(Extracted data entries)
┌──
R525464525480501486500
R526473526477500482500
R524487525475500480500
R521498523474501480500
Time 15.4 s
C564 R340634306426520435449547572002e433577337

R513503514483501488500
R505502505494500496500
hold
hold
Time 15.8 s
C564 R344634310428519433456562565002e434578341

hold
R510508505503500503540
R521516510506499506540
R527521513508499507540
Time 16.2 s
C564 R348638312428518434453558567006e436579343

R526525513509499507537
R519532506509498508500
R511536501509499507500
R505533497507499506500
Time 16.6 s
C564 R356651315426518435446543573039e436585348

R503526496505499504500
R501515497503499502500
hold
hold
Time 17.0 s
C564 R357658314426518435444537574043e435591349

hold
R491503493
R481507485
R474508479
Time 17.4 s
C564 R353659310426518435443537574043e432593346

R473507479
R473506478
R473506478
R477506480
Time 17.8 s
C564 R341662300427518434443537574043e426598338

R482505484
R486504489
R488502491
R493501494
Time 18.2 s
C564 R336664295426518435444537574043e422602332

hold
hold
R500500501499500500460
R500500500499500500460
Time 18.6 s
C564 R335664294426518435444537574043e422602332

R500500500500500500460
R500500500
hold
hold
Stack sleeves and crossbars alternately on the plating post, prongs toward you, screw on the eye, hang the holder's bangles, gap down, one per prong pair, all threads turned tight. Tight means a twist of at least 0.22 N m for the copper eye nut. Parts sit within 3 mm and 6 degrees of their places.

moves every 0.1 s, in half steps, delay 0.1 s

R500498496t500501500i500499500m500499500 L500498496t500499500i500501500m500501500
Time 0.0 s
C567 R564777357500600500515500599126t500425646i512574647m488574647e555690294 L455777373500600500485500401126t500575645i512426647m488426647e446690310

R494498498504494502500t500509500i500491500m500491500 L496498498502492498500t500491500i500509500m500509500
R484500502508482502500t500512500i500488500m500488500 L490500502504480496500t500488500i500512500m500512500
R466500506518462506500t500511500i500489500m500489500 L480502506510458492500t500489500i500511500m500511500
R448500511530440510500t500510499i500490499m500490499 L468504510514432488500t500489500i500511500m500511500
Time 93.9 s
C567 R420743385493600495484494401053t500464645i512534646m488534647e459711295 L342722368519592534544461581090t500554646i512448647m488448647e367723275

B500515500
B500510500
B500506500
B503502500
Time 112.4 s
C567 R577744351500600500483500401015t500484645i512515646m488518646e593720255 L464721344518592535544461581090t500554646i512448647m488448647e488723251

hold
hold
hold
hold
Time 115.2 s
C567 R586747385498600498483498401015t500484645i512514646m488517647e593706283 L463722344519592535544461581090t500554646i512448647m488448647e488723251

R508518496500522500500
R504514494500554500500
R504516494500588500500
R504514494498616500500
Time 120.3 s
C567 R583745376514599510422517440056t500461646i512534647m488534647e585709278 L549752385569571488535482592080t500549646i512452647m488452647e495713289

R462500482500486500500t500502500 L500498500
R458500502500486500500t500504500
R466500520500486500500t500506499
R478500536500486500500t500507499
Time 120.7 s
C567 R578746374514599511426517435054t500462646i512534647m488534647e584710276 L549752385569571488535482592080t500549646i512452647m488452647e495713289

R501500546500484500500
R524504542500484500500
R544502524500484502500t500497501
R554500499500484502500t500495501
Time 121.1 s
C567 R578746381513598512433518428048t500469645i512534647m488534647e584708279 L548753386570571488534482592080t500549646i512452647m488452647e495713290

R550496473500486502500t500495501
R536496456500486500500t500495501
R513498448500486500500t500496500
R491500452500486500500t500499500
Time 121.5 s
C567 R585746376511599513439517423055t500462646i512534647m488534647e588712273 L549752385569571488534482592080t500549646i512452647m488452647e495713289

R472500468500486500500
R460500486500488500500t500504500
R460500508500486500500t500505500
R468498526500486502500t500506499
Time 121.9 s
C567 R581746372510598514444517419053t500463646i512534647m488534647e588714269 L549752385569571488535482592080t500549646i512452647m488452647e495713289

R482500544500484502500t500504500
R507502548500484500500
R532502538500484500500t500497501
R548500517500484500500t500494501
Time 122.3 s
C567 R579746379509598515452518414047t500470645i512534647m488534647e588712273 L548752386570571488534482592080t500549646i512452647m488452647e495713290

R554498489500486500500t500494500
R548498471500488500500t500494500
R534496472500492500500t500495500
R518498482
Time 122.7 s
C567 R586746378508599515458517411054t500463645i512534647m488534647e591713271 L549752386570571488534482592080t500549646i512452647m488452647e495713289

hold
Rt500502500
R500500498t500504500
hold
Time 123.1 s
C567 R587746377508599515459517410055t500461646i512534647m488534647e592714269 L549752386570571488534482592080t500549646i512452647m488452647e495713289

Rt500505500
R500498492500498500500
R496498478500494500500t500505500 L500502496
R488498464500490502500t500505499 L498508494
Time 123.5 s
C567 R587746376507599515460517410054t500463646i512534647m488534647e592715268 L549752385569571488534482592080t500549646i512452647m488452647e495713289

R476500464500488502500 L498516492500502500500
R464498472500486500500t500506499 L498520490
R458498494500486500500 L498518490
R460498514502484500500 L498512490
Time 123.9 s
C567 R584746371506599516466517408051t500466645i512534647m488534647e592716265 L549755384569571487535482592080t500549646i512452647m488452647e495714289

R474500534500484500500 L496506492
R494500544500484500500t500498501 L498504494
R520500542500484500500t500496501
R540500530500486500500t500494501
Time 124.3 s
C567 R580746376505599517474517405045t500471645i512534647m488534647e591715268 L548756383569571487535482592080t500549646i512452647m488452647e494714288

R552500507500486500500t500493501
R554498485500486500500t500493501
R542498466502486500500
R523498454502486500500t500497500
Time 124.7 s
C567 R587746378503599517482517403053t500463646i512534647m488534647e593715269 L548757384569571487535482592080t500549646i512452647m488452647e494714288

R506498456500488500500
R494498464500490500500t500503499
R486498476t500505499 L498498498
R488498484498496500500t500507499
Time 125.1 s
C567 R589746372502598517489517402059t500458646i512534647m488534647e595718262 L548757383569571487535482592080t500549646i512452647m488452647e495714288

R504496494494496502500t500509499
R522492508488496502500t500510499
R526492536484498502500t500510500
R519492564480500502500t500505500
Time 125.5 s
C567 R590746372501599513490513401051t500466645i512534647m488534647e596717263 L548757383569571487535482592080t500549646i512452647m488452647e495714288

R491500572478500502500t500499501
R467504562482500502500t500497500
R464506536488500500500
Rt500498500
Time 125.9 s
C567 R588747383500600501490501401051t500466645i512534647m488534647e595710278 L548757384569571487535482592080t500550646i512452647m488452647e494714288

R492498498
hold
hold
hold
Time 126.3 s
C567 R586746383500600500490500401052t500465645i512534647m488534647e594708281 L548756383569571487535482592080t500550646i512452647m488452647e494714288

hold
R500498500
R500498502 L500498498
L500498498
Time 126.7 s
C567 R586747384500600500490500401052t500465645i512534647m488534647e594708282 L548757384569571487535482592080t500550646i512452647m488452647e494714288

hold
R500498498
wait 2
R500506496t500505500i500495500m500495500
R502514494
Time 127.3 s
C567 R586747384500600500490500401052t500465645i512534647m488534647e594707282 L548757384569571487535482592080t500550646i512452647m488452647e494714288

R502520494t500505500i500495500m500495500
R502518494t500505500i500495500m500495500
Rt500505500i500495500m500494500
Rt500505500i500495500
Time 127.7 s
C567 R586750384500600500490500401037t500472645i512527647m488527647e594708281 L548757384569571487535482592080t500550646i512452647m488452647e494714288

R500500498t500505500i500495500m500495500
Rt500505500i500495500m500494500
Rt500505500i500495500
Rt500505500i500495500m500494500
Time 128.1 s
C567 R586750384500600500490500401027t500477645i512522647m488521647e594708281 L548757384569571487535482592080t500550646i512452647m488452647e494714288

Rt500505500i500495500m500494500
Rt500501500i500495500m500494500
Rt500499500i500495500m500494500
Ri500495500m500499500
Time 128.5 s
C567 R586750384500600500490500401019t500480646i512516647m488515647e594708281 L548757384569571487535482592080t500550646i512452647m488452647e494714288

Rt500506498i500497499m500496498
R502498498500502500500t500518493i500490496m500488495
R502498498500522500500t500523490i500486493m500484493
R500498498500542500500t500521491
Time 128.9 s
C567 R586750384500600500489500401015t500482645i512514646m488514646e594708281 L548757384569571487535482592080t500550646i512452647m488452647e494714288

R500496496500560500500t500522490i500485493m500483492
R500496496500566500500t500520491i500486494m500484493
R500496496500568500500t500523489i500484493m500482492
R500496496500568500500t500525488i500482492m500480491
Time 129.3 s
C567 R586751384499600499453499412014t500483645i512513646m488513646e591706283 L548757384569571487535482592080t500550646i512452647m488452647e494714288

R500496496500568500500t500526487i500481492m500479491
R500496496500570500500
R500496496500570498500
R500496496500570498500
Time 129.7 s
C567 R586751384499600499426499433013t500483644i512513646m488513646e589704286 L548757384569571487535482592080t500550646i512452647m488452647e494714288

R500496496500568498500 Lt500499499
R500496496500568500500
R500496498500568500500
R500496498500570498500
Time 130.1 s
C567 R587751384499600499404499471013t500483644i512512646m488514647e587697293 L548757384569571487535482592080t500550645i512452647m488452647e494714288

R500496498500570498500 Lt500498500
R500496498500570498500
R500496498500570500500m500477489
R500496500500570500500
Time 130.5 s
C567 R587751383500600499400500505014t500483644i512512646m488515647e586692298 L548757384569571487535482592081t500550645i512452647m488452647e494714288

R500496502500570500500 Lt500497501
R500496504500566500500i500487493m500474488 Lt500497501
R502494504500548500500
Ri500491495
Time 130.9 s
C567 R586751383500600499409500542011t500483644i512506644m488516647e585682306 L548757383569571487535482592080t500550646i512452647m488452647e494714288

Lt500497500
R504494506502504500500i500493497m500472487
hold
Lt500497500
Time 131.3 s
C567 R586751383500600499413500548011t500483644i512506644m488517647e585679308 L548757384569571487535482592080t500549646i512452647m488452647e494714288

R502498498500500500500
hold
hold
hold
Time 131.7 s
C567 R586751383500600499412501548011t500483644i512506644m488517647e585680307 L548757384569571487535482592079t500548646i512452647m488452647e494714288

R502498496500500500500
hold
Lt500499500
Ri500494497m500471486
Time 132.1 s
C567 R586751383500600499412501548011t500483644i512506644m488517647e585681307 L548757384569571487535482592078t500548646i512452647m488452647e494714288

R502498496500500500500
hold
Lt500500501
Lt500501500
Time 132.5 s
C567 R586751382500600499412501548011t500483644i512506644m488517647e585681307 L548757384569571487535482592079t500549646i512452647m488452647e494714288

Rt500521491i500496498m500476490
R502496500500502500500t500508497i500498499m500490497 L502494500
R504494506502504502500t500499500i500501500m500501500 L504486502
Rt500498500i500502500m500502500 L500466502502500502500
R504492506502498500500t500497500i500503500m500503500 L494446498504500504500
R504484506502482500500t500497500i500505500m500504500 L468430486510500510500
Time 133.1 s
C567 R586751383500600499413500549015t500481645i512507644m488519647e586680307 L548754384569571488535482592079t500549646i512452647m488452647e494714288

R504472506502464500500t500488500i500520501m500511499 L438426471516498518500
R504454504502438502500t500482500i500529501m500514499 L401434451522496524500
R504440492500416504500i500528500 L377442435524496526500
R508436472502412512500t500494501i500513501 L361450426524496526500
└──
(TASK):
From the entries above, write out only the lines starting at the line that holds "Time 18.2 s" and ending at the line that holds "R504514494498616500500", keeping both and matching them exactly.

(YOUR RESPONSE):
Time 18.2 s
C564 R336664295426518435444537574043e422602332

hold
hold
R500500501499500500460
R500500500499500500460
Time 18.6 s
C564 R335664294426518435444537574043e422602332

R500500500500500500460
R500500500
hold
hold
Stack sleeves and crossbars alternately on the plating post, prongs toward you, screw on the eye, hang the holder's bangles, gap down, one per prong pair, all threads turned tight. Tight means a twist of at least 0.22 N m for the copper eye nut. Parts sit within 3 mm and 6 degrees of their places.

moves every 0.1 s, in half steps, delay 0.1 s

R500498496t500501500i500499500m500499500 L500498496t500499500i500501500m500501500
Time 0.0 s
C567 R564777357500600500515500599126t500425646i512574647m488574647e555690294 L455777373500600500485500401126t500575645i512426647m488426647e446690310

R494498498504494502500t500509500i500491500m500491500 L496498498502492498500t500491500i500509500m500509500
R484500502508482502500t500512500i500488500m500488500 L490500502504480496500t500488500i500512500m500512500
R466500506518462506500t500511500i500489500m500489500 L480502506510458492500t500489500i500511500m500511500
R448500511530440510500t500510499i500490499m500490499 L468504510514432488500t500489500i500511500m500511500
Time 93.9 s
C567 R420743385493600495484494401053t500464645i512534646m488534647e459711295 L342722368519592534544461581090t500554646i512448647m488448647e367723275

B500515500
B500510500
B500506500
B503502500
Time 112.4 s
C567 R577744351500600500483500401015t500484645i512515646m488518646e593720255 L464721344518592535544461581090t500554646i512448647m488448647e488723251

hold
hold
hold
hold
Time 115.2 s
C567 R586747385498600498483498401015t500484645i512514646m488517647e593706283 L463722344519592535544461581090t500554646i512448647m488448647e488723251

R508518496500522500500
R504514494500554500500
R504516494500588500500
R504514494498616500500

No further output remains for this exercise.